When we got to the ER it was immediately apparent that *something* was wrong.  An initial EKG showed my heart rate between 30-15 beats per minute while my blood pressure was soaring somewhere above 170/120.  Based on how fast the nurse excused herself from the room, I knew it couldn't be good.  They immediately ordered an ultrasound of my legs and a CT scan of my chest.  (Meltdown #1 for Mandy came as the doctor told me I wouldn't be able to nurse the baby "for a couple of days" because of the contrast dye used in the CT scan.)  Both tests came back showing an absence of blood clots -- which was the initial concern -- but instead showed a significant amount of fluid around my lungs and heart.

The not-so-good-with-his-bedside-manner ER doc came into the room to tell us the diagnosis was postpartum cardiomyopathy and I was going to be admitted to the hospital for care.  

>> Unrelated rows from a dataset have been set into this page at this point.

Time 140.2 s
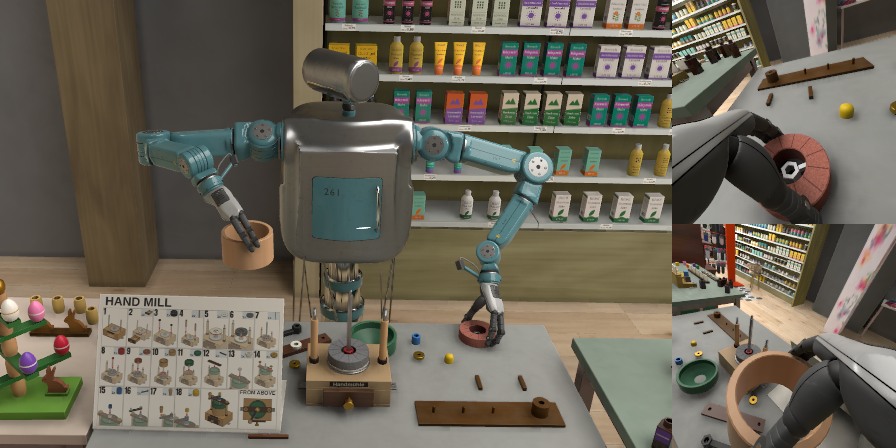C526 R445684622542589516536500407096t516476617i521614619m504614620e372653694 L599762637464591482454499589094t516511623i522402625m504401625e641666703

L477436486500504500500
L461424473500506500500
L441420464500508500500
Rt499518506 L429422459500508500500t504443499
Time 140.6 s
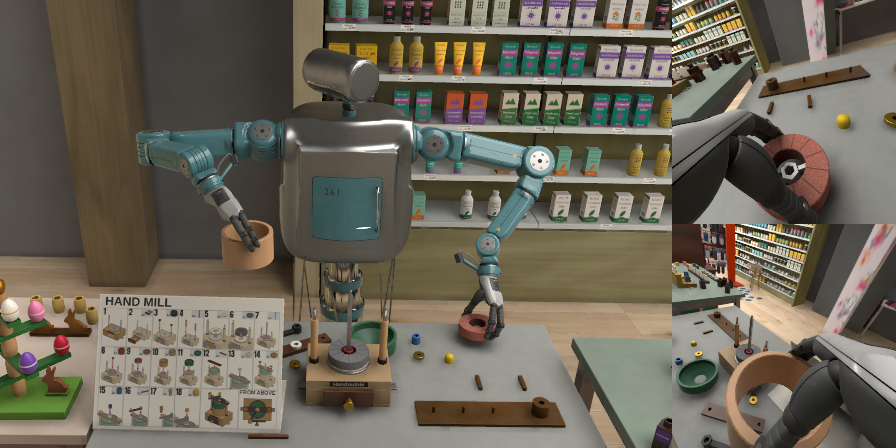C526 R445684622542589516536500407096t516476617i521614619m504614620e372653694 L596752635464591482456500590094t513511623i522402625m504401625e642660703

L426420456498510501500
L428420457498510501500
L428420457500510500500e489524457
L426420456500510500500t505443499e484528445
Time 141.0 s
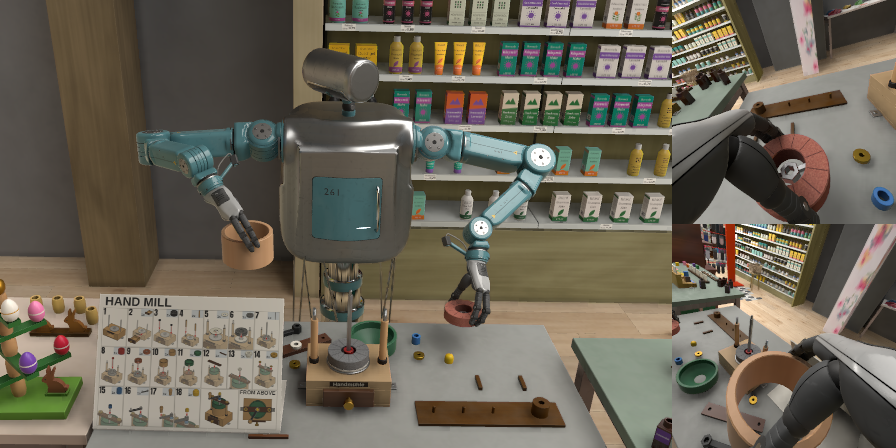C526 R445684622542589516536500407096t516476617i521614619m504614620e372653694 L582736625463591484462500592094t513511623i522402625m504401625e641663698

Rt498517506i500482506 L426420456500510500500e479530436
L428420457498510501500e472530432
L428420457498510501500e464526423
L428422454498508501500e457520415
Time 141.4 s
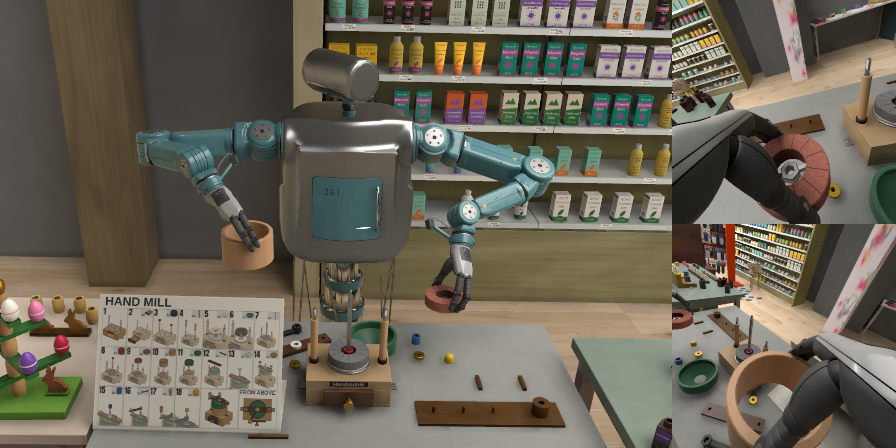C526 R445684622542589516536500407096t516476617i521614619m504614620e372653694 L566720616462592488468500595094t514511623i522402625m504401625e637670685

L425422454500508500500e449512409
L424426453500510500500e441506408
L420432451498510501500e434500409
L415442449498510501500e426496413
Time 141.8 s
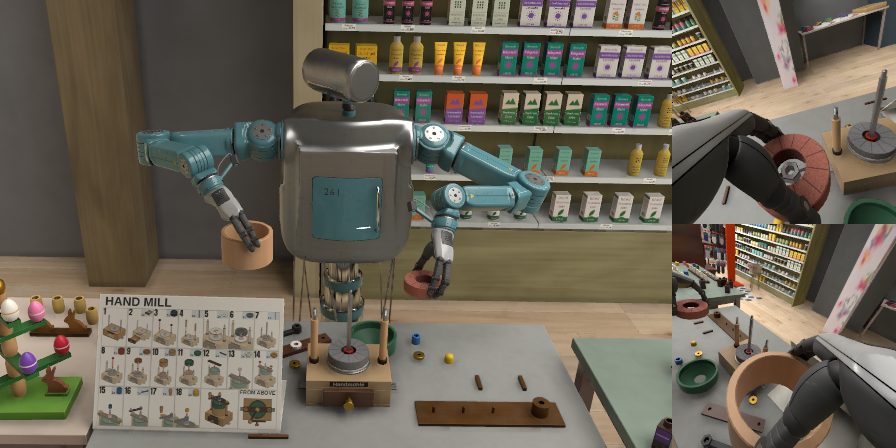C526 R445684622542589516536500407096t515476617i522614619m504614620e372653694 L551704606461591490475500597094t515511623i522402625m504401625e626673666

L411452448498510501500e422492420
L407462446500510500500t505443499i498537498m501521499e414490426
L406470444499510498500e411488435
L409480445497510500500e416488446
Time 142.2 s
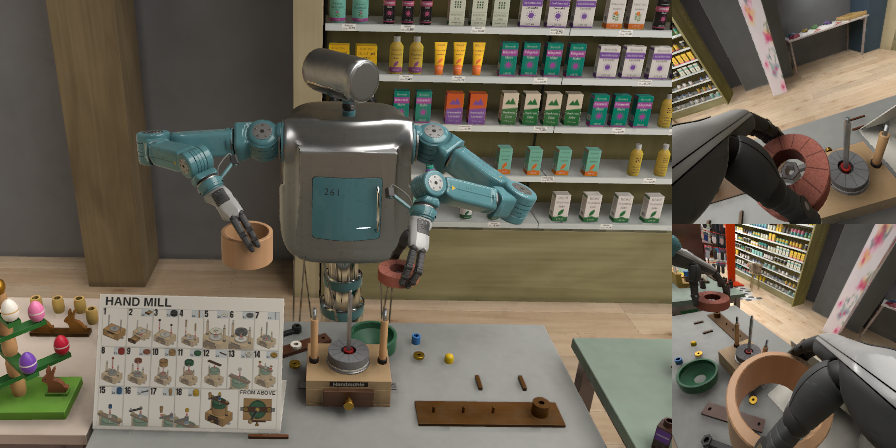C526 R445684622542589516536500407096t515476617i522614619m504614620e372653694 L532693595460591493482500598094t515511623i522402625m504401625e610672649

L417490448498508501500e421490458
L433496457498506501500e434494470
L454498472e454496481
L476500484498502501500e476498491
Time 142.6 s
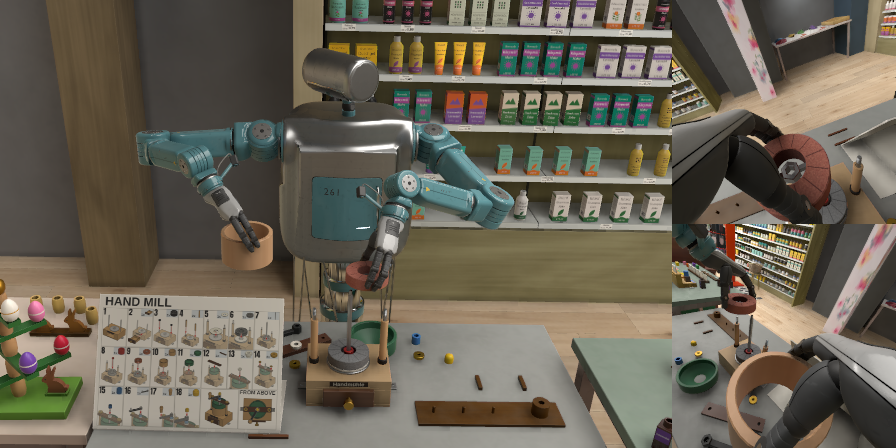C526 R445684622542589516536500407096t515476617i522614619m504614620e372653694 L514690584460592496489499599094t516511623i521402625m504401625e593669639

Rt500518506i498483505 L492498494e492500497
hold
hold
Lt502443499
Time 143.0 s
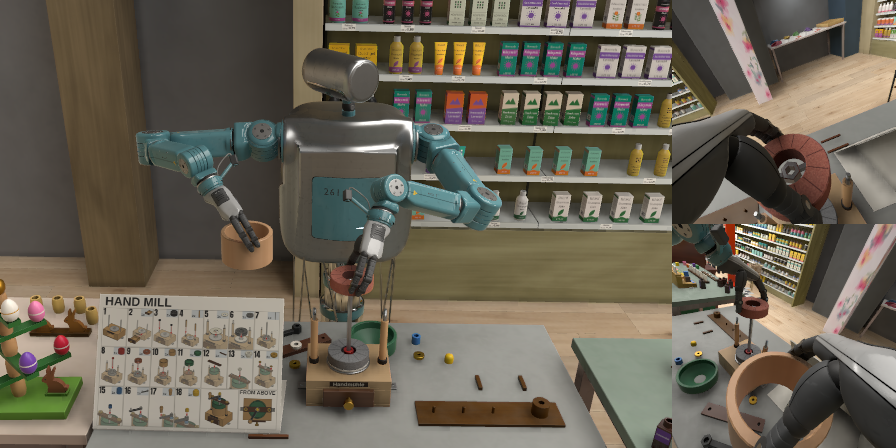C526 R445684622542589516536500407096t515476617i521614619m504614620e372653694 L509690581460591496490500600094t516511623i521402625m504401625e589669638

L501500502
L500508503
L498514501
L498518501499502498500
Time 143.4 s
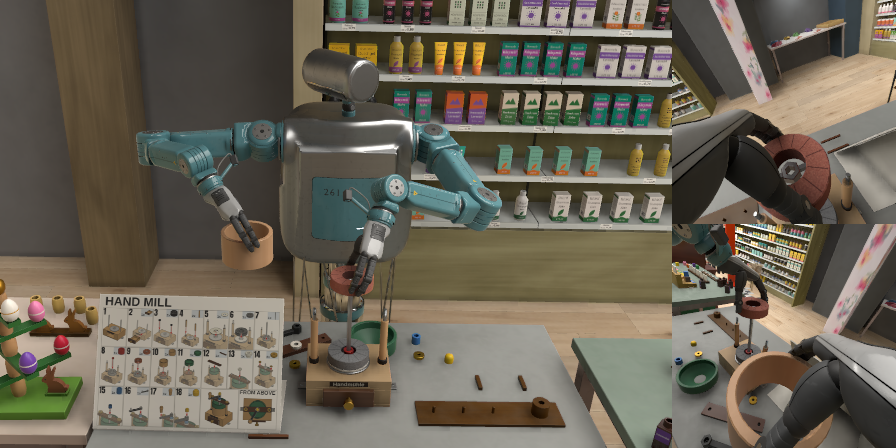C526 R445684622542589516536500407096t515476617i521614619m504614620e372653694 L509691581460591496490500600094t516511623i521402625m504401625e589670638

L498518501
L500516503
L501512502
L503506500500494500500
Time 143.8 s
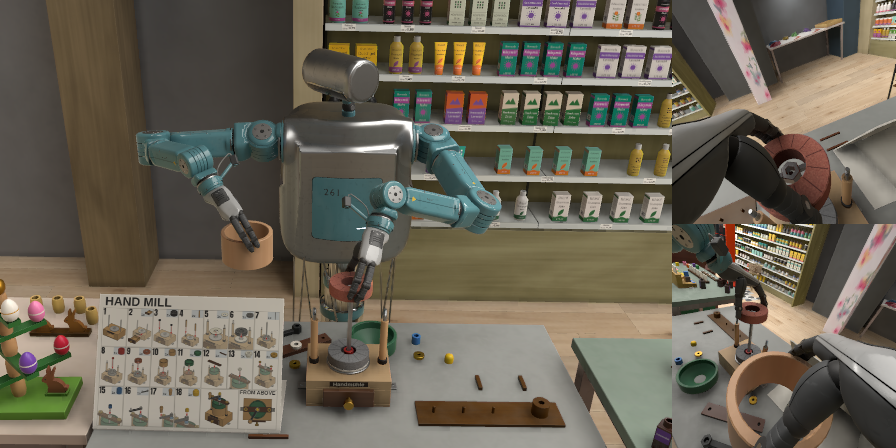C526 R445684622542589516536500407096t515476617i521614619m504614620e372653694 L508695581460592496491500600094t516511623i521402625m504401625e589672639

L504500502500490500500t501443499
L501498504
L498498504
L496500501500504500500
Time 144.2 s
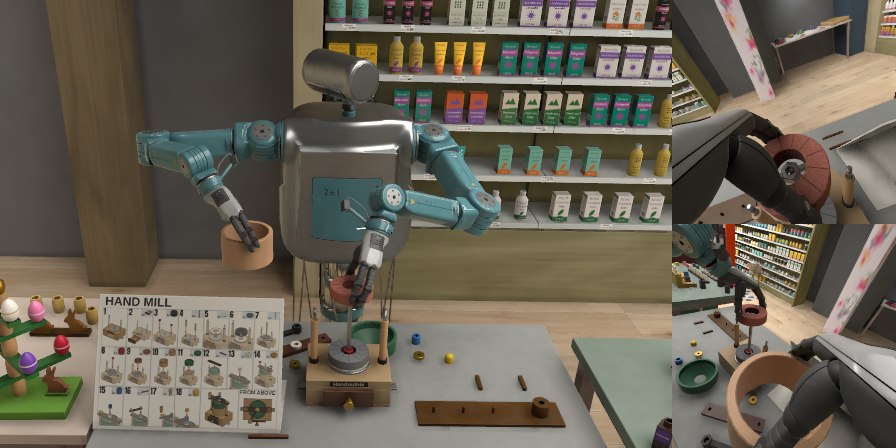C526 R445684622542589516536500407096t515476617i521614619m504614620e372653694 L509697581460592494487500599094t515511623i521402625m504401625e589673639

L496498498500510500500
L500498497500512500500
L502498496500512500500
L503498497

Postpartum cardiomyopathy occurs when there is damage to the heart. As a result, the heart muscle becomes weak and cannot pump blood efficiently. Decreased heart function affects the lungs, liver, and other body systems.

His explanation of the condition was brief, generating more questions and alarm than anything else (que meltdown #2 for Mandy as he left the room).  At this point a flurry of activity began -- the nurse came in to give me some diuretics to start draining fluid, a tech came in to talk about the echocardiogram she was about to do and the baby woke up (she'd been asleep through all of this so far) with full fledged wails of hunger.  Thankfully the ER staff was completely understanding of the situation and went on a mission to get us some formula from the Women's and Infants Center as we had none packed in the diaper bag.

A couple hours later I was settled into a room in the cardiac unit and was trying to process what was happening.  C had left with the baby to go get KT, the longest echo in the world had been performed (the combination of heavy duty diuretics causing me to need to pee every 8 minutes and the tech being trained by the service rep on how to run the new echo machine meant a 20 minute echo took us almost 90) and meltdown numbers 3, 4 and 5 and subsided. A meeting with my newly appointed cardiologist put some of my fears to rest and a hope that there would be no permanent damage.

Twenty-four hours after diagnosis I was once again kicked loose to settle back in at home with strict instructions on monitoring myself and severely limiting activity.

Over the last month I've undergone a series of bloodwork, another echo and follow up appointments with the cardiologist.  Thankfully my heart function is returning to  normal and the doctor has stated there is "nothing to be concerned with" at this point.  

And so it appears (although we had already made the decision due to the reoccuring hyperemesis and 25+ weeks with a PICC-line) that our family of 4 will stand solid, unchanging in number as our future unfolds.  I was adamant that we were done after this pregnancy as it was but the possibility of the myopathy coming back and causing irreversible damage, or possible heart failure, is certainly not worth tempting fate.